Жалкая жизнь журналиста Журова - страница 25



Не успели они рассмеяться, как рядом нарисовалась хорошенькая голубоглазая блондинка, в обтягивающих стройные ножки джинсиках и модных сапожках.

– Коля, привет! – затараторила она. – Помнишь меня? Мы в одной школе учились, только я на класс младше. Я Оля Петровская!

– Конечно, помню, – приветливо отозвался вежливый Николаша. – Знакомься, мои друзья: Алексей и Борис.

Возникла пауза.
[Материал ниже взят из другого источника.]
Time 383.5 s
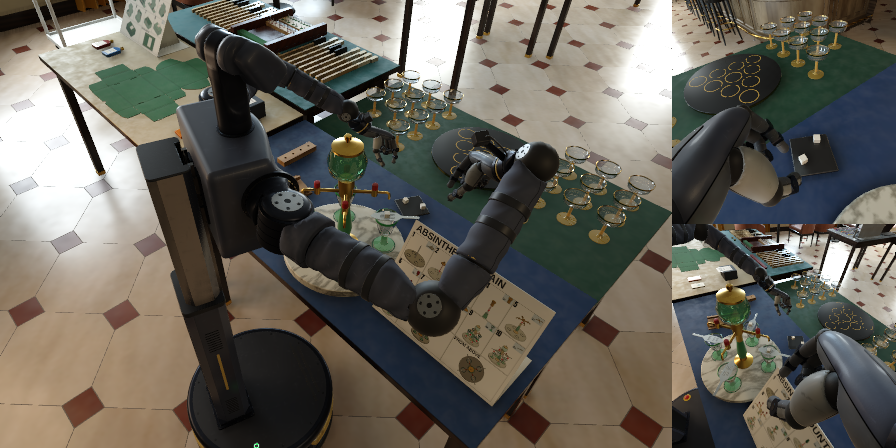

Леха в нерешительности посмотрел на Журова, тот подмигнул ему и немедленно предложил девушке присоединиться к их компании.

– Ой, я не одна, я с подружкой!

– Давай сюда подружку! – восторженно проревел Леха, ринувшись на поиски свободного стула.

У красивых девушек подружки обычно совсем никакие – они или невзрачные серые мышки, или толстушки, или гренадеры под два метра. Наихудший вариант подружки – не красивая, но очень умная! Оля же вернулась с наиаппетитнейшей, буквально излучающей сексуальную энергию, ладной брюнеткой, которую представила не просто как Лену, а с ударением на фамилию – Дитмар. Из чего следовало заключить, что либо папа Дитмар, либо дед, а то и прадед Дитмар чем-то знаменит.

«Не успел я подумать о хорошей русской девочке, как тут же попал на пятый пункт. Интересно, если у меня с ней что-то будет, отца тоже вызовут на дружескую беседу?» – мысленно усмехнулся Журов, с готовностью усаживая девушку рядом. Николаша от борьбы за внимание девушек устранился. Благодарный другу Леха соловьем запел вокруг Оли. Когда заиграла музыка, на месте уже никто не остался. Журов танцевал в своей манере: иногда замирал, едва покачиваясь в такт, и крепко прижимал к себе Лену, зарываясь лицом в ее роскошные волосы. Ее запах – чуть-чуть пота и каких-то незамысловатых, но тонких духов – будоражил его. Она не противилась, похоже, ей было приятно.

Выходить на мороз после закрытия ресторана, чтобы посмотреть, как устроились ребята, наотрез отказалась Оля, сколько Леха ни клялся проводить обратно в целости и сохранности. Лена не поддерживала ни подругу, ни Леху, Журов только загадочно улыбался и от уговоров воздерживался. На прощание остановились на промежуточном варианте – завтра сразу после завтрака идти гулять на Финский залив, а потом варить глинтвейн в Домжуре. Ни с того ни с сего Журов крикнул вдогонку уходящим девушкам:

– Если вдруг передумаете, будем рады. Только бросьте снежком в окно. Мое – крайнее левое на первом этаже с фасада!

– Обязательно, – язвительно ответила Лена, и они упорхнули.

– Боб, ты с ума сошел? Обидятся же! Чего ты не помог уболтать их? Ленка пошла бы, вон как на тебя смотрела… А за ней и Оля, – выпалил Леха, как только подруги скрылись из виду.

– Видимо, потому что устал с дороги… Пришлось бы долго сидеть, что-то говорить, уламывать… Хотя, должен признать, девчонки мировые. Кстати, – тем же усталым голосом старшего товарища, привыкшего направлять неопытных юнцов, продолжил Журов, – вопрос, что делать втроем с двумя? Если только Николаша не согласился бы перекантоваться на веранде. У нас уйма времени. Нимф еще ваших киношных расколдовывать… Или уже забыли?

– Возможно, ты прав… – пробормотал Леха. – Нимф забыть невозможно. Хотя… Колян, если что, пойдешь спать на веранду?

– Лешка, а ты пойдешь, если что, туда спать? – вопросом на вопрос ответил Николаша.

– Николенька, брат, да если ты притащишь девчонку, я ради тебя готов не то что на веранде, а в сугробе… столько, сколько тебе заблагорассудится. Хоть до самого утра! Лишь бы ты, дорогой мой друг, мог спокойно покувыркаться! – Леха обнял Николашу за шею и звонко поцеловал в голову.